Civil Lawyer in Sharon, CaliforniaCivil litigation is the procedure by which civil matters are solved in a courtroom. Civil matters can be described as scenarios dealing with relationships between people, perhaps a marriage, or a contract dispute between corporations. Rather than a case being a person versus the government, such as a criminal matter, civil cases are any person or business filing suit against another individual or business.

 

Types of Civil Litigation

  • Civil Rights
  • Product Liability
  • Civil Remedies
  • Business Torts
  • Civil Procedure
  • Professional Malpractice

Responses to Frequently-Asked Important questions (FAQs): Federal & State Civil Litigation
Q: When is it time for you to consult an attorney about potential civil litigation?
Any time you are nervous that a company dispute will swiftly lead to formal legal action, it is vital that you talk about your options with federal litigation counsel. While legal action is certainly one way to deal with a dispute, there might be other less-costly available options as well. The quicker you get litigation counsel involved, the higher the probability you will need to find an informal solution that protects your company without the time and money of litigation. While an experienced litigator will assert your company’s rights in the courtroom, he or she should also be able to help you explore alternatives that actually do not involve setting course for trial.

Q: My business in Sharon has just been sued. What I need to know about the civil litigation process?
If your small business has just been sued, the very first thing you need to accomplish is ensure you possess a clear understanding in the deadlines that apply within your case. You will need to respond for the plaintiff’s complaint within the timeframe specified beneath the applicable court rules (state or federal); and, in case you are going to challenge specific issues using the complaint, you could possibly have to have to meet a distinct deadline with regard to these challenges too.

At this point, your company also needs to initiate a “litigation hold.” This is a systematic method of preserving hardcopy and electronic records that may well potentially be discoverable inside the litigation. Relevant personnel have to be advised accordingly, and it might also be necessary to suspend existing records-management protocols – which includes these that involve the deletion or overwriting of electronic files within the ordinary course of enterprise.

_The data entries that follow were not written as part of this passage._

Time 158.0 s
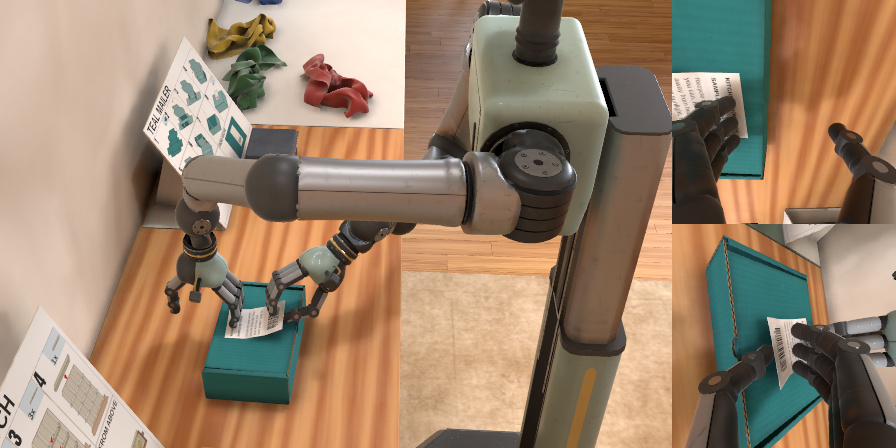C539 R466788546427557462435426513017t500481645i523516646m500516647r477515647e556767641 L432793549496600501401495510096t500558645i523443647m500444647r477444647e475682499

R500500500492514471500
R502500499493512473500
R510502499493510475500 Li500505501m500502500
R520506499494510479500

Along with pre-trial motions, hearings, and settlement negotiations, complicated business disputes also typically involve voluminous electronic discovery. Each parties (or all parties in multi-party litigation) are entitled to request production of documents that happen to be relevant towards the litigation, and meeting your production obligation may be probably the most onerous aspects of the litigation approach. Nevertheless, you will discover many grounds for difficult discovery requests in civil litigation, as well as your attorneys is going to be capable to advise you of each (i) strategies for limiting your company’s discovery obligations, and (ii) approaches you could use the discovery course of action to get leverage inside the litigation.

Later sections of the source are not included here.